Ten Minutes To Take You To Understand The “F4” In The World Of Pharmaceutical Supplements

In recent years, the safety, stability and functionality of pharmaceutical excipients for oral solid dosage forms have received unprecedented attention. No matter the time, price is always our concern. But the most important thing besides considering the price factor is to ensure the quality of pharmaceutical excipients.

Therefore, taking lactose, cellulose derivatives, phosphate, and mannitol as examples, the author analyzes the characteristics of mainstream solid preparation filling and binders from the aspects of economical and technical evaluation, in order to provide guidance for the screening of pharmaceutical excipients in oral solid preparations. Provide a scientific basis.

1 Economic Evaluation

In order to understand the preferences for different excipients, it is necessary to understand their price range.

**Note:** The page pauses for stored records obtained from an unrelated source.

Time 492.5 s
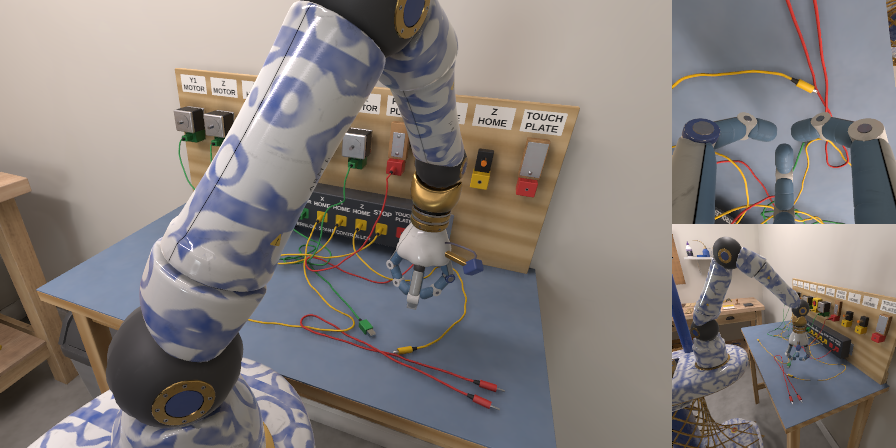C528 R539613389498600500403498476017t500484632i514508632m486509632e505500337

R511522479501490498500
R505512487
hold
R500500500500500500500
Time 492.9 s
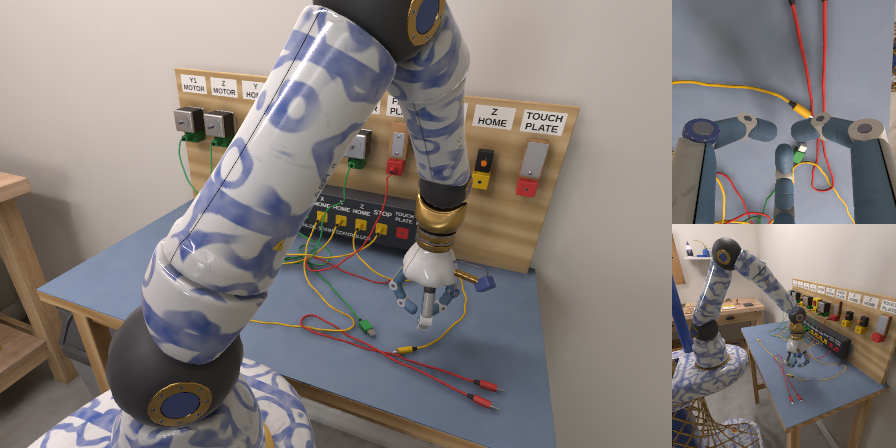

1.1 Factors Affecting Price

①The level of accessories

②Quality specification

③ Quantity

④Region and time

⑤Shortage of raw materials, sudden changes in demand and occurrence of political events

1.2 Affecting Price Usage Habits

In the past, the most important requirement for fillers was economic cost, and they were not considered as functional excipients. If it is acceptable from a toxicological point of view, it will be used. Therefore, most usage habits in the field of oral solid dosage forms are derived from this tradition. The strict regulatory threshold in the field of preparations also indirectly helps to maintain these usage habits, and delays innovation and change.

1.2 Production Process

The price difference can be deduced from the complexity of the production process.

The production of mannitol is more complicated. It can be obtained by hydrogenating fructose, which is more expensive than glucose. The product of this step hydrogenation reaction is about 50% sorbitol and 50% mannitol, and then the mixture needs to be separated and purified. Another method of production is through the hydrogenation of mannose, which is obtained by enzymatic isomerization of glucose. These complex and low-yield processes may explain why in Europe, the price of mannitol is about three times that of sorbitol (6-18 EUR/kg).

At the same time, the yield of mannitol is also far less than that of sorbitol. Solid mannitol can be obtained by crystallization or spray drying. Crystallization is less costly, but its product is not suitable for direct compression process. To improve compression molding properties, mannitol must be granulated or spray-dried after crystallization. Either way adds to its cost.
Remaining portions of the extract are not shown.